Deux semaines après la décision, l'administration Roosevelt a commencé à libérer un groupe américain-japonais sélectionné. Les parents de Korematsu rentrèrent à Oakland en mai 1945 pour trouver leur pépinière de fleurs dans un lambeau délaissé par les locataires. Des milliers de détenus qui pensaient n'avoir nulle part où aller ou craignaient de retourner sur la côte ouest hostile restèrent dans les camps jusqu'à la fermeture de la dernière d'entre eux en mai 1946.
Korematsu s'est marié, a eu des enfants, est retourné en Californie en 1949 et a travaillé comme dessinateur, bien que ses perspectives d'emploi soient toujours limitées par sa condamnation pénale. Pendant des décennies, il a eu des souvenirs douloureux de l'affaire et en a rarement parlé. Ses enfants ont appris à parler au cours d'histoire du lycée. Mais en 1981, un chercheur a découvert la preuve que le gouvernement américain avait présenté de fausses informations à la Cour suprême dans l'affaire Korematsu, tout en supprimant les informations révélant la loyauté des Américains d'origine japonaise au pays. Korematsu est retourné à la cour fédérale, cherchant à obtenir confirmation.
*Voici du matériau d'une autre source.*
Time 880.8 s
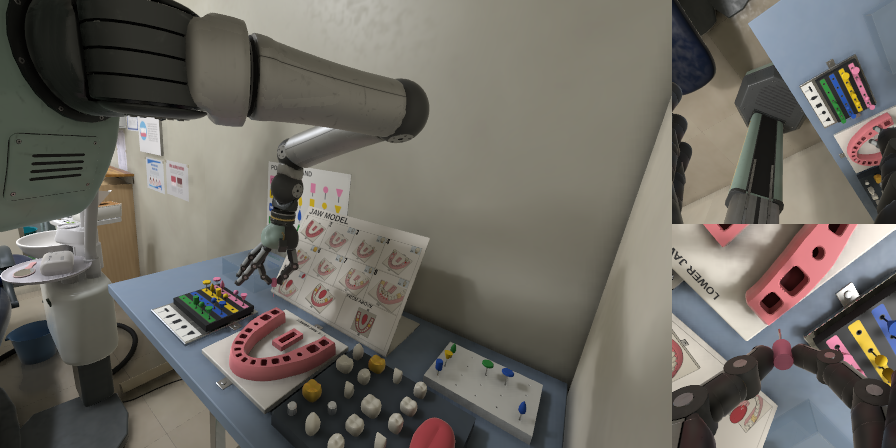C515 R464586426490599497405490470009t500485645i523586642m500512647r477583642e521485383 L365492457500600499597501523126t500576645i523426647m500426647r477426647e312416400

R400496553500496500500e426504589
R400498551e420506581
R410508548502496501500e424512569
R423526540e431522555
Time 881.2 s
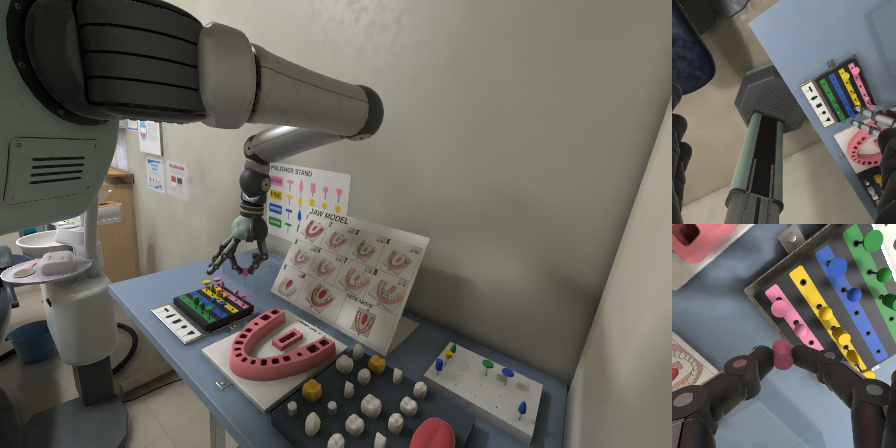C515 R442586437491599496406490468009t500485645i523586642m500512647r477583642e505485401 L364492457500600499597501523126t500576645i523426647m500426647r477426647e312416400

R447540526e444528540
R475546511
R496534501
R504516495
En 1983, un juge fédéral a annulé sa condamnation.
Korematsu est devenu un militant des droits civils, faisant pression sur le Congrès pour qu'il adopte la loi sur les libertés civiles de 1988, qui prévoyait une indemnisation et des excuses pour les anciens détenus de guerre. Il a reçu la médaille présidentielle de la liberté en 1998. Avant son décès en 2005, il avait déposé devant le Tribunal suprême américain un dossier en faveur des droits des détenus. En 2010, la Californie a célébré son anniversaire, le 30 janvier, à l'occasion de la Journée Fred Korematsu des libertés civiles et de la Constitution.
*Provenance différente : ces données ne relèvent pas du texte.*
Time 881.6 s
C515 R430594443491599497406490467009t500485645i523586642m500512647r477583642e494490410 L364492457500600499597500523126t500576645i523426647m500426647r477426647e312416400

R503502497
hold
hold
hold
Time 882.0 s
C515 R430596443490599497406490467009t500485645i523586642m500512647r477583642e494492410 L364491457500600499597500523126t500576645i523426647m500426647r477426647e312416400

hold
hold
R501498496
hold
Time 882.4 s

Aujourd'hui, Korematsu c. États - Unis est souvent décrit comme l'un des pires précédents de la Cour suprême. Largement rejeté mais jamais annulé, il fait partie d'un anti-canon qui légalisait la discrimination, avec Dred Scott v. Sandford, Plessy v. Ferguson et Buck v. Bell. Le juge Stephen Breyer, dans un livre de 2010, a qualifié la décision de "complètement discréditée".
En 2014, le regretté juge Antonin Scalia avait dénoncé la décision, mais avait lancé un avertissement. «[ Korematsu v. US ] avait tort», a-t-il déclaré à des étudiants en droit à Hawaii. «Mais vous vous moquez de vous-même si vous pensez que la même chose ne se reproduira plus…. Je ne serais pas surpris de la voir se reproduire en temps de guerre. Ce n'est pas une justification mais c'est la réalité. "
En novembre dernier, Carl Higbie, porte-parole d'un super-PAC qui soutenait l'élection de Donald Trump, a déclaré sur FOX News que l'internement japonais de 1942 créait un précédent constitutionnel pour un projet d'enregistrement des immigrants musulmans. Le commentaire de Higbie a suscité une condamnation générale - mais il a également averti que la décision Korematsu se trouvait toujours dans un coin sombre du droit américain. Jeté et dédaigné mais pas désarmé, l’arme dont le juge Jackson a mis en garde pourrait être tirée à nouveau.